DETAILED DESCRIPTION
Illustrative embodiments of the invention are described below. In
the interest of clarity, not all features of an actual
implementation are described in this specification. It will of
course be appreciated that in the development of any such actual
embodiment, numerous implementation-specific decisions must be made
to achieve the developers' specific goals, such as compliance with
system-related and business-related constraints, which will vary
from one implementation to another. Moreover, it will be
appreciated that such a development effort might be complex and
time-consuming, but would nevertheless be a routine undertaking for
those of ordinary skill in the art having the benefit of this
disclosure. The pitch changer system disclosed herein boasts a
variety of inventive features and components that warrant patent
protection, both individually and in combination.

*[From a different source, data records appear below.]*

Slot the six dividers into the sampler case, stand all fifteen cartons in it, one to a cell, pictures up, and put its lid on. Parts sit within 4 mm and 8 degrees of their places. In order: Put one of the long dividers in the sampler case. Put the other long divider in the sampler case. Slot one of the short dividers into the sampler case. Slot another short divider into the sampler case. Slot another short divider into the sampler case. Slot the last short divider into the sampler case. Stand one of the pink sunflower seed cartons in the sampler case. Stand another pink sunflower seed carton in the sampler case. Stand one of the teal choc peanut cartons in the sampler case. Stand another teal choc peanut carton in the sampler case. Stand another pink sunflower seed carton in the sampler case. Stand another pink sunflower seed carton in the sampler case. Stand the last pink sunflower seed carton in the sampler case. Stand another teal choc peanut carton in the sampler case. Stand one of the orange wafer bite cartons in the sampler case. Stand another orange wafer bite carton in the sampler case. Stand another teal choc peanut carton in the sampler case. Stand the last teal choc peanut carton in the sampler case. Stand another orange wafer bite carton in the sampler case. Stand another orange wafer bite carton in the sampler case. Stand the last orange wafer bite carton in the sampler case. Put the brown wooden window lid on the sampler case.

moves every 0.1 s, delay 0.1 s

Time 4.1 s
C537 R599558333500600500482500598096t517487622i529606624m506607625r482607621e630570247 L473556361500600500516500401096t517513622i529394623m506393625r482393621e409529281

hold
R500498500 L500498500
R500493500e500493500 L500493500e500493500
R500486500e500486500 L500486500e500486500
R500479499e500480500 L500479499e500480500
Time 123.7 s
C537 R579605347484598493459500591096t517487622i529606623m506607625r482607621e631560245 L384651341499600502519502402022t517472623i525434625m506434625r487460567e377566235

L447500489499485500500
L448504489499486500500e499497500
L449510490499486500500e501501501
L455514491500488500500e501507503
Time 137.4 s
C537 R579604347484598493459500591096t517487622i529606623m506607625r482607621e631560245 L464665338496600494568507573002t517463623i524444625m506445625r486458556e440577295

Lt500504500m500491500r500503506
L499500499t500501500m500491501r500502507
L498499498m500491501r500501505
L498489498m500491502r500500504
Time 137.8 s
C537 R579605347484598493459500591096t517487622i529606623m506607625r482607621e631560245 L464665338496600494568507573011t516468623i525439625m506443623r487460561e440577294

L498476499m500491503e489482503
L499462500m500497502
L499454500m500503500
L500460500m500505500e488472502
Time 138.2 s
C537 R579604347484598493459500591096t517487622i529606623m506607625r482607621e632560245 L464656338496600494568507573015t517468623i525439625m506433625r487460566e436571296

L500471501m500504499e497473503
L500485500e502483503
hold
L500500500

FIGS. 1-4 show a pitch changer system 10 of the present invention
installed for use on a stringed instrument which, by way of example
only, is an electric guitar 4 consisting of a body 6 and neck 8 as
shown in FIGS. 1-2. It will be appreciated that the pitch changer
system 10 may be employed with any of a variety of stringed musical
instruments beyond an electric guitar (much less the type of
electric guitar shown) without departing from the scope of the
present invention. The pitch changer system 10 includes a lever
assembly 12 mounted to the back of the body 6 at the junction with
the neck 8 (FIG. 2), a bridge/saddle assembly 14 mounted to the
bridge area on the front of the body 6 (FIG. 1), as well as a swing
plate assembly 16 (FIG. 3) and lever tensioning system 18 (FIG. 4).
While each assembly forming the pitch changer system 10 will be
described in detail below, a preliminary explanation follows.
The lever assembly 12 (FIG. 2) is designed to transfer rotational
mechanical force exerted on a lever 20 via a guitar strap (not
shown) to an internally disposed bell crank (as will be described
in detail below with reference to FIGS. 8-16). The bridge/saddle
assembly 14 (FIG. 1) includes a rotating saddle assembly 22 (as
will described in detail below with reference to FIGS. 17-20)
designed to cooperate with the swing plate assembly 16 of FIG. 3 to
change the pitch of a select string upon rotation of the swing
plate assembly 16 according to the present invention. The swing
plate assembly 16 (FIG. 3) is mounted under the bridge/saddle
assembly 14 and includes a hinge base 24 hingedly coupled to a
swing plate 26 designed to physically rotate the rotating saddle
assembly 22 of FIG. 2 when the lever tensioning system 18 of FIG. 4
is moved in response to the rotation of the lever 20 of the lever
assembly 12 (as will be described in detail below with reference to
FIGS. 21-23). As shown in FIG. 4, the lever tensioning system 18
includes a cable assembly 28, a spring assembly 30, and a spring
adjustment assembly 32. The cable assembly 28 includes a cable 34
with an upper loop 36 and a lower loop 38. The spring assembly 30
includes a spring 40, an upper coupler 42, and a lower coupler 44.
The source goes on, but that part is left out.